4. Next let’s try the phoneme “i” . In the Formant block, click “Reset” . In SigGen(L), choose “Phoneme i” as the signal (note this signal is the same as the second part of the audio recording), and select “Frame Range” to start at 53 and stop at 53, click “Update”. Take a screenshot of the Long Signal Generator, Plot (connected to FFT), PZ-Plot, Freq-Resp and Formant blocks.
5. Lastly let’s play the phoneme “a” and “i” back-to-back (just like in the audio recording) and let the K-Means algorithm to form. two clusters. In the Formant block, click “Reset”. First, we need to acquire formant frequencies from audio data frames. Go to SigGen(L) block, choose the phoneme “a”, select “Frame Range” to start at 101 and stop at 150, click “Rerun” . You should see 50 formants stored in the Formant block. Next choose the phoneme “i”, select “Frame. Range” to start at 101 and stop at 150, click “Rerun” . You should now see 100 or 101 formants stored in the Formant block after execution.

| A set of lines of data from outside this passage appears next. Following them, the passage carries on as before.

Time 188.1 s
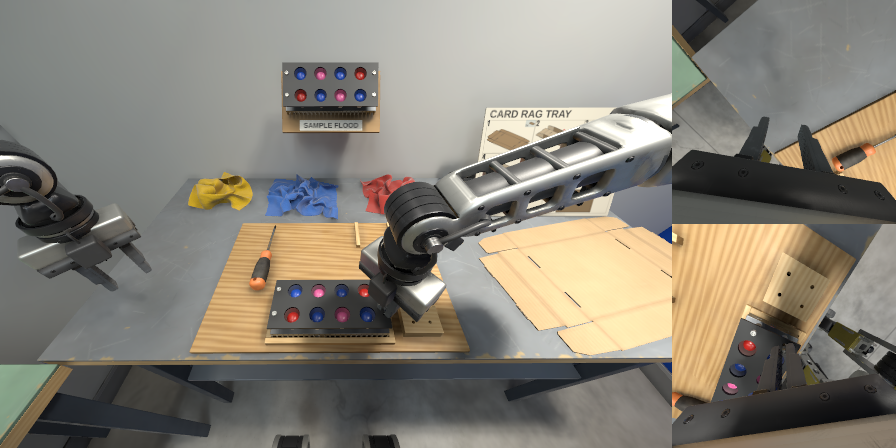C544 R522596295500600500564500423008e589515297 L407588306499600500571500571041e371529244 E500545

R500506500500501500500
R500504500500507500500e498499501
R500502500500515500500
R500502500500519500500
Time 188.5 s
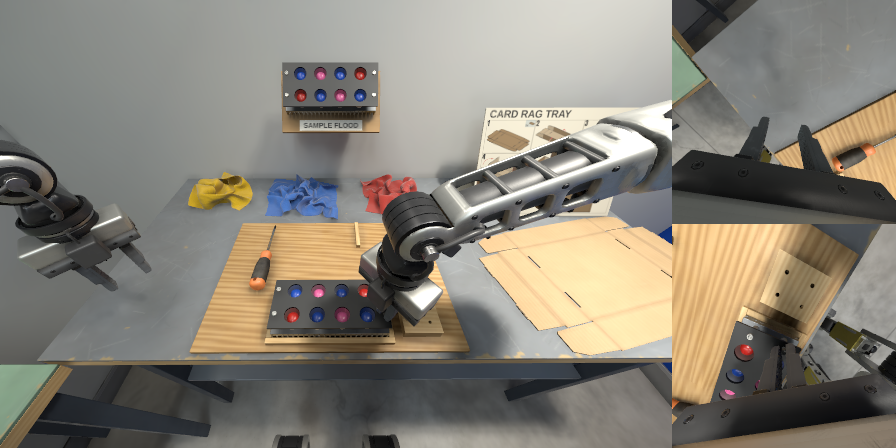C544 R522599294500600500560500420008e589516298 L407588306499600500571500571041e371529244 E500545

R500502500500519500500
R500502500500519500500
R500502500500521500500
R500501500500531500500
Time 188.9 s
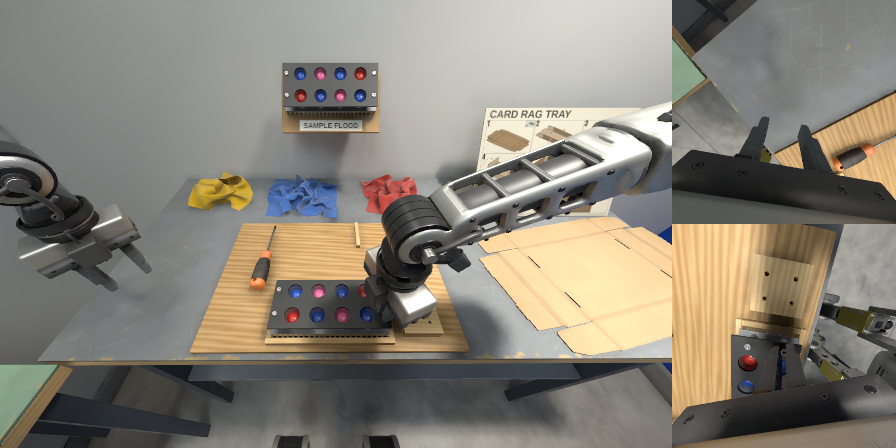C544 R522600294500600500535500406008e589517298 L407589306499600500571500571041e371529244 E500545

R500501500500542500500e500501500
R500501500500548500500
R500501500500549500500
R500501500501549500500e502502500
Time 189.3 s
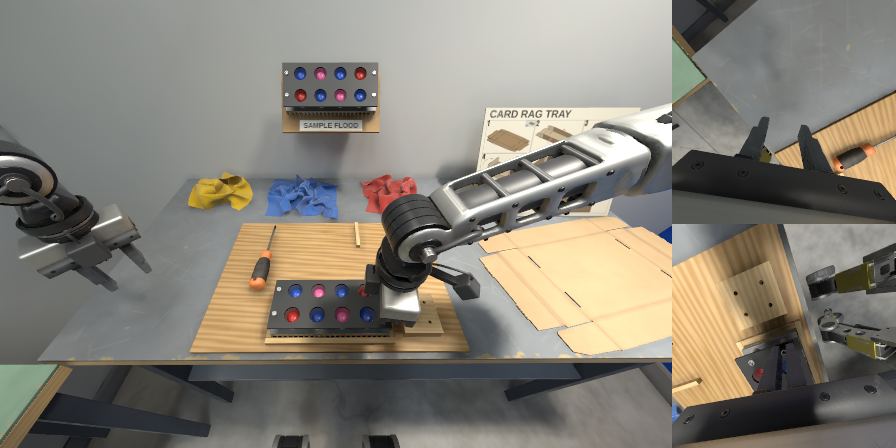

Next, add a K-Means block (under “Machine Learning Blocks”) to the output of the Formant block on the right. Open the K-Means block and set the “Clusters” to be 2. Click “Calculate” . You should see the two formant frequencies of the 100+ audio data frames on the graph with the 1st formant as the vertical axis and the 2nd formant as the horizontal axis. The centroids of the two clusters are labelled as green flowers. Click “Show MSE & Centroid Values” . Take a screenshot of the K-Means and the K-Means Values windows.
Lastly, based on the centroids output by the K-Means block and Table 1, what phonemes are said in the recording?